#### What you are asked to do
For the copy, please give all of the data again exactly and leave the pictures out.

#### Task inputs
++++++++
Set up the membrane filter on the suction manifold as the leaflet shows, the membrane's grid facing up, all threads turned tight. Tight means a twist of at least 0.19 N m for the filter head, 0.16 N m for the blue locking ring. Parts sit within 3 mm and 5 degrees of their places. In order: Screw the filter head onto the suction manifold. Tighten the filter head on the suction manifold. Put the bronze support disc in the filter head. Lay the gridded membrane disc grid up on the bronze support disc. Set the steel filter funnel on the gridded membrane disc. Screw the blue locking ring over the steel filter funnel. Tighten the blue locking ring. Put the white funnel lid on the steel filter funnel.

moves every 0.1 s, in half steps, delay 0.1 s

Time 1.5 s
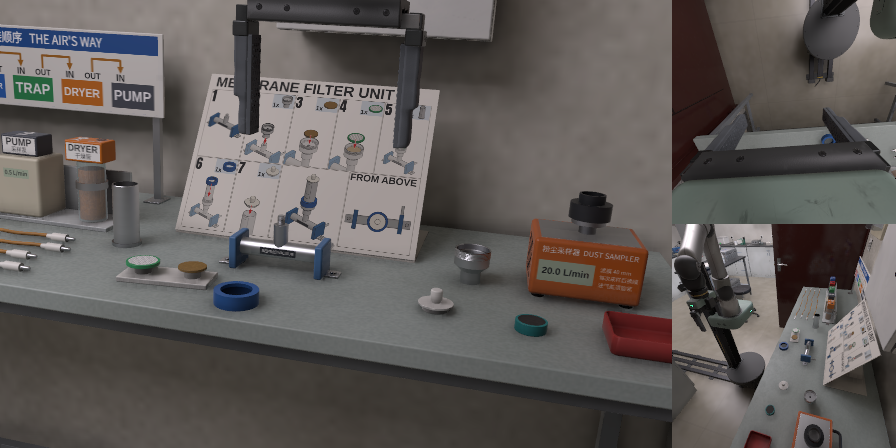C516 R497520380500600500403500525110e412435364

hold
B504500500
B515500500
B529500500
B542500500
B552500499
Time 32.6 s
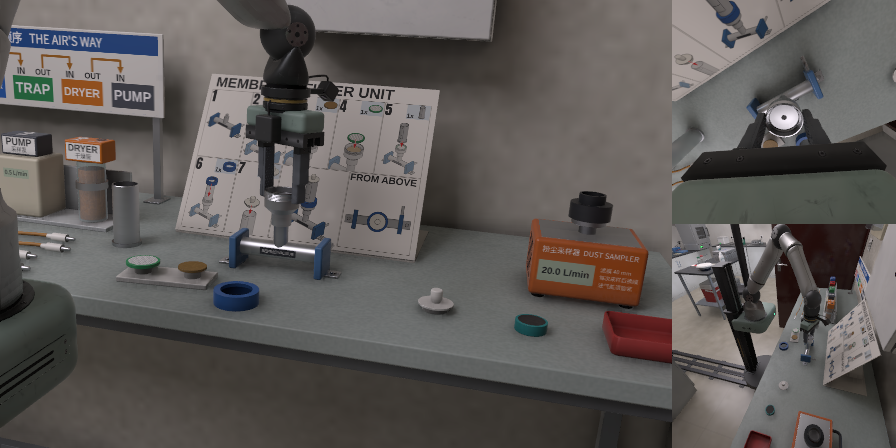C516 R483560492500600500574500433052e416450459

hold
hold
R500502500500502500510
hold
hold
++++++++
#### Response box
Set up the membrane filter on the suction manifold as the leaflet shows, the membrane's grid facing up, all threads turned tight. Tight means a twist of at least 0.19 N m for the filter head, 0.16 N m for the blue locking ring. Parts sit within 3 mm and 5 degrees of their places. In order: Screw the filter head onto the suction manifold. Tighten the filter head on the suction manifold. Put the bronze support disc in the filter head. Lay the gridded membrane disc grid up on the bronze support disc. Set the steel filter funnel on the gridded membrane disc. Screw the blue locking ring over the steel filter funnel. Tighten the blue locking ring. Put the white funnel lid on the steel filter funnel.

moves every 0.1 s, in half steps, delay 0.1 s

Time 1.5 s
C516 R497520380500600500403500525110e412435364

hold
B504500500
B515500500
B529500500
B542500500
B552500499
Time 32.6 s
C516 R483560492500600500574500433052e416450459

hold
hold
R500502500500502500510
hold
hold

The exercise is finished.